CircRYK acts as a miRNA sponge of miR-330-5p to upregulate VLDLR expression. (A-B) RIP and qRT‒PCR methods were used to assess the binding of circRYK to the AGO2 protein. (C) U87 cells that overexpress circRYK were mixed with a circRYK-specific probe and a negative control (NC) probe to perform the circRIP experiment. The possible miRNAs linked with circRYK were investigated using qRT‒PCR assays.(D) qRT‒PCR was used to confirm the copy numbers of miR-330-5p. (E) Potential binding site sequences between the wild-type (wt) and mutant-type (mut) variants of circRYK and miR-330-5p. (F) Experiments using dual-luciferase reporter assays were conducted to determine the association between circRYK and miR-330-5p. (G) With Pearson’s correlation, the relationship between the expression levels of circRYK and miR-330-5p was examined (r=-0.4013, p = 0.0039). (H) The colocalization of circRYK and miR-330-5p in transfected GBM cells was investigated using FISH. (I) qRT‒PCR was utilized to confirm the expression of miR-330-5p in treated GBM cells. (J) The biological targets of miR-330-5p may include two mRNAs, as shown by a Venn diagram. (K) Conceptual representation of the binding sites between the wild-type (wt) or mutant (mut) VLDLR 3’UTR and miR-330-5p. (L-M) A luciferase reporter assay in GBM cells was utilized to confirm the functional connection between miR-330-5p and VLDLR. Scale bar, 100 μm. Each experiment was performed thrice, and the results are displayed as the mean ± SD (***P < 0.001)

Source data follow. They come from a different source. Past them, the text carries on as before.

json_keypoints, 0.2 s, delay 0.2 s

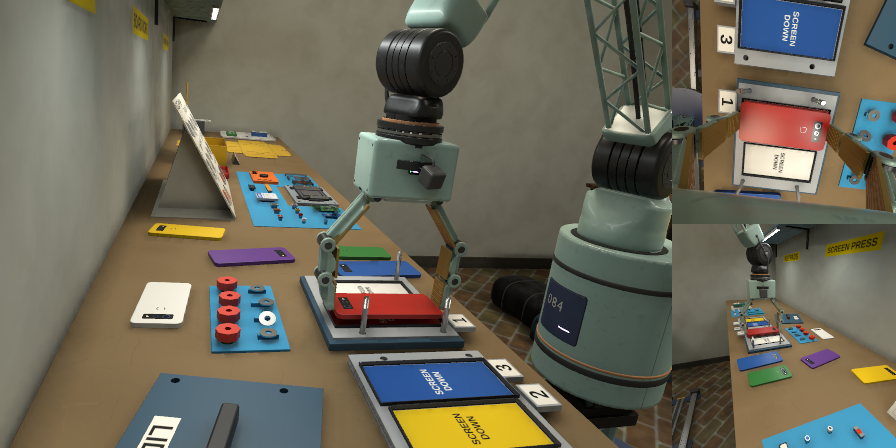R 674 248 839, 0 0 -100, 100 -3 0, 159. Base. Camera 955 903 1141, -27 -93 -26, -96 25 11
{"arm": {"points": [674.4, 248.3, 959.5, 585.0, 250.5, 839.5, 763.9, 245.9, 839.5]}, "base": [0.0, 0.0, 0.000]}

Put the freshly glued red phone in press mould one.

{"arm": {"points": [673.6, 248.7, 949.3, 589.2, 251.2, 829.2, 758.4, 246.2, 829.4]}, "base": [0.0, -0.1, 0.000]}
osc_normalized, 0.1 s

CircRYK enhances GBM cell EMT and GSC maintenance through the miR-330-5p/VLDLR pathway

We next investigated the influence of the interaction between circRYK and miR-330-5p on the expression of VLDLR, the aggressiveness of GBM cells, and the maintenance of GSCs. To further confirm the reliability of the ceRNA route, we conducted rescue tests. Suppression of circRYK resulted in a considerable reduction in both VLDLR mRNA and protein levels. Moreover, the reversal of the effect induced by circRYK silencing occurred when we inhibited the expression of miR-330-5p in cells with circRYK knockdown (Fig. 6A-C). In terms of functional studies, Transwell, three-dimensional spheroid assays, and wound healing tests confirmed that circRYK downregulation prevented GBM cells from undergoing EMT and that treatment with a miR-330-5p antagomir reversed the effects of circRYK knockdown (Fig. 6D-I and sFig. 3 A-D). Furthermore, we designed an intracranial tumour model to further confirm that the effect of circRYK knockdown on intracranial tumours was reversed when the miR-330-5p antagomir was transfected (Fig. 6J). Additionally, suppression of miR-330-5p prevented the inhibitory effect of circRYK on GSC maintenance (Fig. 6K-L and sFig. 3E-K). These results demonstrated that circRYK acts as a miR-330-5p sponge, regulating VLDLR expression and promoting the development of gliomas.

Fig. 6
figure 6

CircRYK enhances GBM cell EMT and GSC maintenance through the miR-330-5p/VLDLR pathway. (A-B) qRT‒PCR tests were applied to assess the expression levels of VLDLR in GBM cells after the suppression of miR-330-5p alone or in combination with circRYK. (C) In the designated cells, VLDLR was examined using Western blotting, with β-actin serving as a control. (D-E) For analysis of the migration and invasion of cells using the Transwell method, GBM cells were genetically modified with shcircRYK, antagomir-330-5p, or a combination of antagomir-330-5p and shcircRYK. (F-G) For analysis of the invasion of the cells by three-dimensional spheroid assays, shcircRYK, antagomir-330-5p, or antagomir-330-5p and shcircRYK were transfected into U87-GFP and pGBM-1-GFP cells. (H) The wound healing test was utilized to examine the migration of GBM cells that were transfected with shcircRYK, antagomir-330-5p, or both antagomir-330-5p and shcircRYK. (I) Western blotting was utilized to investigate the expression of N-cadherin, Vimentin, and Snail in GBM cells after transfection. (J) The effect of shcircRYK and antagomir-330-5p transfection, either alone or in combination, on the formation of brain tumours was assessed using bioluminescence imaging. (K) The stemness of GSCs after transfection was measured by assessing the proportion of wells exhibiting positive results in a clonogenicity assay. (L) The expression of Oct4, Sox2, and Nanog in U87-GSC and pGBM-1-GSC cells was analysed via Western blotting after transfection; β-actin served as the loading control. Scale bar, 100 μm. Each experiment was performed thrice, and the results are displayed as the mean ± SD (**P < 0.01, ****P < 0.0001)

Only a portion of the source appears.